I am standing in line at the airport, waiting to check my bags and head for my flight. My palms are sweating, and I nervously rehearse the question-and-answer session in which I know I will shortly be engaged with the check-in agent. No, I’m not carrying any contraband, nor do I have any evil designs on the airline or my fellow passengers. I am simply trying to smuggle my bicycle onboard without paying up to $100 in excess baggage charges.
The case I am using to transport my bike (along with my helmet, bike shoes, and a few other accessories) weighs less than forty pounds. Paying $50, $80, or even $100 for the privilege of bringing it on board offends my sense of principle. It’s not like my bike gets its own seat and complimentary beverage service! Golf clubs weigh as much but are not charged simply for being golf clubs. Why this bicycle discrimination? My resolve to escape an unfair charge thus bolstered, I step up to the check-in desk. I lift my large bag as if it weighs nothing and set it confidently on the scale. Now here come the questions, inevitable, given the bulk of the bag.
“What do you have in there?” This is the moment I’ve rehearsed. A good answer, and a little luck, will see me on my way without having to pull out my wallet. I try for a nonchalant tone and reply, “Oh this? Just conference materials.” (What is a bicycle race but a sporting conference? I feel secure in the veracity of my response.)

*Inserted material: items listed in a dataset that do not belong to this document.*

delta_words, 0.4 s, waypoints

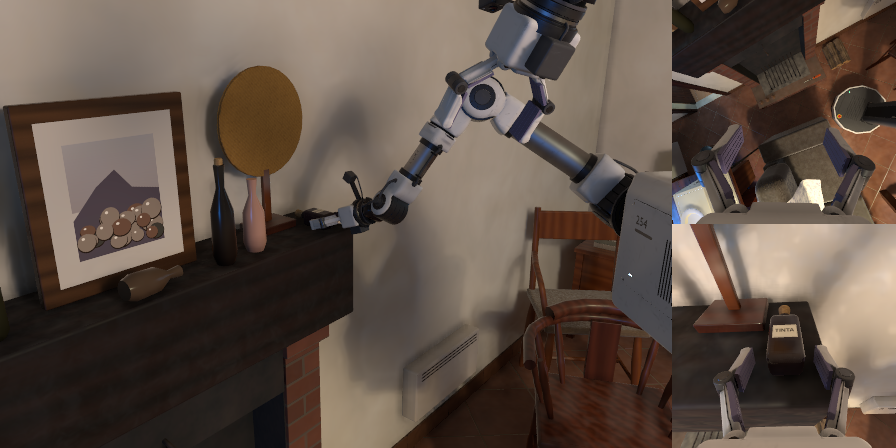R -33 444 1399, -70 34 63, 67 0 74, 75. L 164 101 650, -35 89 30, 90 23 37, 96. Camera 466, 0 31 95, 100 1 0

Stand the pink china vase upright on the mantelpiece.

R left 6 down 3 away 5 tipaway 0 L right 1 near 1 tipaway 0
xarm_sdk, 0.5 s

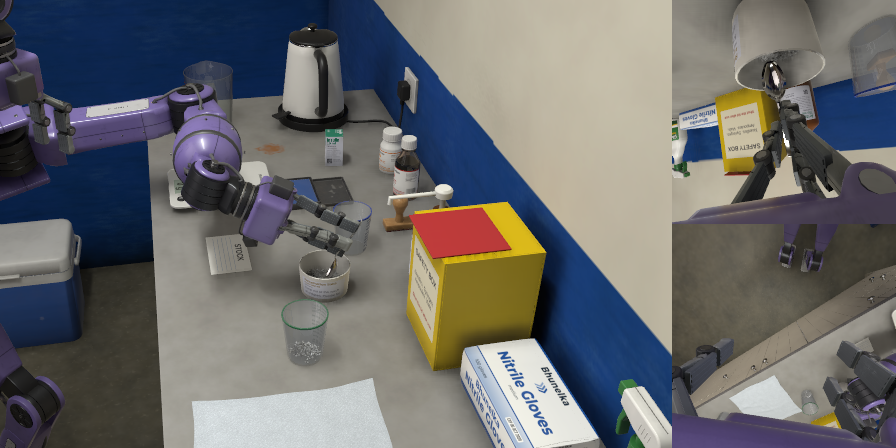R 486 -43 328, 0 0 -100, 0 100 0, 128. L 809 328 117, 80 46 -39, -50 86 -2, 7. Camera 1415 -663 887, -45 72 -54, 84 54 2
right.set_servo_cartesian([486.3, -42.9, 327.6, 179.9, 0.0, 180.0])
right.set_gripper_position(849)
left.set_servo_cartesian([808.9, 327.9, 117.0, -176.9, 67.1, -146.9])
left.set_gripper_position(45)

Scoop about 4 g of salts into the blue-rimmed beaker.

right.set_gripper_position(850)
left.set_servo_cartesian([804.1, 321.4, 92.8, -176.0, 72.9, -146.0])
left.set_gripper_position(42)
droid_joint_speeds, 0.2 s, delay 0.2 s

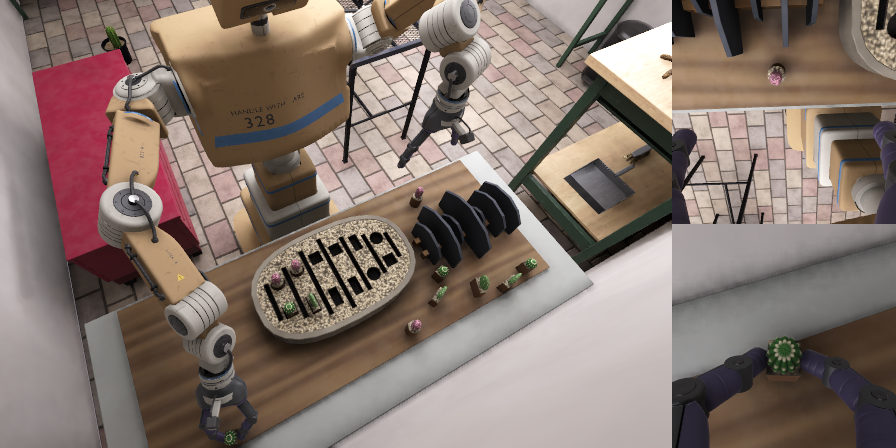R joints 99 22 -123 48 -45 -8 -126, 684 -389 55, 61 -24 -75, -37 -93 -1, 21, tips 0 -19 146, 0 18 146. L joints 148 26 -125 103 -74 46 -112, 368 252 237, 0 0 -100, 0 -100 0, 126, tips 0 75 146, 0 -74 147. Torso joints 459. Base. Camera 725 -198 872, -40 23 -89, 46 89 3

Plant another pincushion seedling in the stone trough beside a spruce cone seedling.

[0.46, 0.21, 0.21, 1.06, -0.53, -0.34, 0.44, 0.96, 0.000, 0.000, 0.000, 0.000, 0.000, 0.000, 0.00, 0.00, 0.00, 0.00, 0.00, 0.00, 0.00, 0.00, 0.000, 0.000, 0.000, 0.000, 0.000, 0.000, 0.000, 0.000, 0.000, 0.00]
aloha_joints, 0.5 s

If I’m lucky, and the check-in agent is either preoccupied, lazy, or simply in a good humor, the questioning will end here. My bag will be tagged and I will heave a sigh of relief and head for my gate. If, however, it’s a bad karma day, there will be more hurdles. “Conference materials? What exactly is it?” My palms sweat more and I stall a bit by rifling through my handbag for my passport. “Oh, the bag? It’s sporting goods,” I toss out cagily, and immediately go on the offensive by asking her a few questions. “Is the flight on time? Is it full? What’s my seat assignment again?”